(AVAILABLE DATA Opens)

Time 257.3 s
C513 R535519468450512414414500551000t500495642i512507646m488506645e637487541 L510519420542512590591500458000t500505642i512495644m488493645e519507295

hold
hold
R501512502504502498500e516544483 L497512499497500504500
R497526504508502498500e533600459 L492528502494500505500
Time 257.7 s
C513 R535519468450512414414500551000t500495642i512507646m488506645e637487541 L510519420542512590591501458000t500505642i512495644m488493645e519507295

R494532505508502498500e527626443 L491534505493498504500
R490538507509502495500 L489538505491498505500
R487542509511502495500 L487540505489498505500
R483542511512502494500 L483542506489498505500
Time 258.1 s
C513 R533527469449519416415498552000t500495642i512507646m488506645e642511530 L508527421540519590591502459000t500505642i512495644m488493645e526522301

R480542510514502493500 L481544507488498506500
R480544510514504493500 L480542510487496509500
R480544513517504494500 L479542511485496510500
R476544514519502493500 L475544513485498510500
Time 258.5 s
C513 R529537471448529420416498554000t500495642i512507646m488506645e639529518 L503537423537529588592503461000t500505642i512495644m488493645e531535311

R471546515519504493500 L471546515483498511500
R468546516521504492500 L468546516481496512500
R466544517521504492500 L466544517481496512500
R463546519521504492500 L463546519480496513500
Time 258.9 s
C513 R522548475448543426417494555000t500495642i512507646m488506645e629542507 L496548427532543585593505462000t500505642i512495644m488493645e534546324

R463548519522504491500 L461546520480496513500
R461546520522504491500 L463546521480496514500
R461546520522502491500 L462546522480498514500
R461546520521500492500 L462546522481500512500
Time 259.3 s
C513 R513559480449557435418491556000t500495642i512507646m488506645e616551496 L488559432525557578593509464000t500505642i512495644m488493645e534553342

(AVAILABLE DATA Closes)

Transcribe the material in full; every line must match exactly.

Time 257.3 s
C513 R535519468450512414414500551000t500495642i512507646m488506645e637487541 L510519420542512590591500458000t500505642i512495644m488493645e519507295

hold
hold
R501512502504502498500e516544483 L497512499497500504500
R497526504508502498500e533600459 L492528502494500505500
Time 257.7 s
C513 R535519468450512414414500551000t500495642i512507646m488506645e637487541 L510519420542512590591501458000t500505642i512495644m488493645e519507295

R494532505508502498500e527626443 L491534505493498504500
R490538507509502495500 L489538505491498505500
R487542509511502495500 L487540505489498505500
R483542511512502494500 L483542506489498505500
Time 258.1 s
C513 R533527469449519416415498552000t500495642i512507646m488506645e642511530 L508527421540519590591502459000t500505642i512495644m488493645e526522301

R480542510514502493500 L481544507488498506500
R480544510514504493500 L480542510487496509500
R480544513517504494500 L479542511485496510500
R476544514519502493500 L475544513485498510500
Time 258.5 s
C513 R529537471448529420416498554000t500495642i512507646m488506645e639529518 L503537423537529588592503461000t500505642i512495644m488493645e531535311

R471546515519504493500 L471546515483498511500
R468546516521504492500 L468546516481496512500
R466544517521504492500 L466544517481496512500
R463546519521504492500 L463546519480496513500
Time 258.9 s
C513 R522548475448543426417494555000t500495642i512507646m488506645e629542507 L496548427532543585593505462000t500505642i512495644m488493645e534546324

R463548519522504491500 L461546520480496513500
R461546520522504491500 L463546521480496514500
R461546520522502491500 L462546522480498514500
R461546520521500492500 L462546522481500512500
Time 259.3 s
C513 R513559480449557435418491556000t500495642i512507646m488506645e616551496 L488559432525557578593509464000t500505642i512495644m488493645e534553342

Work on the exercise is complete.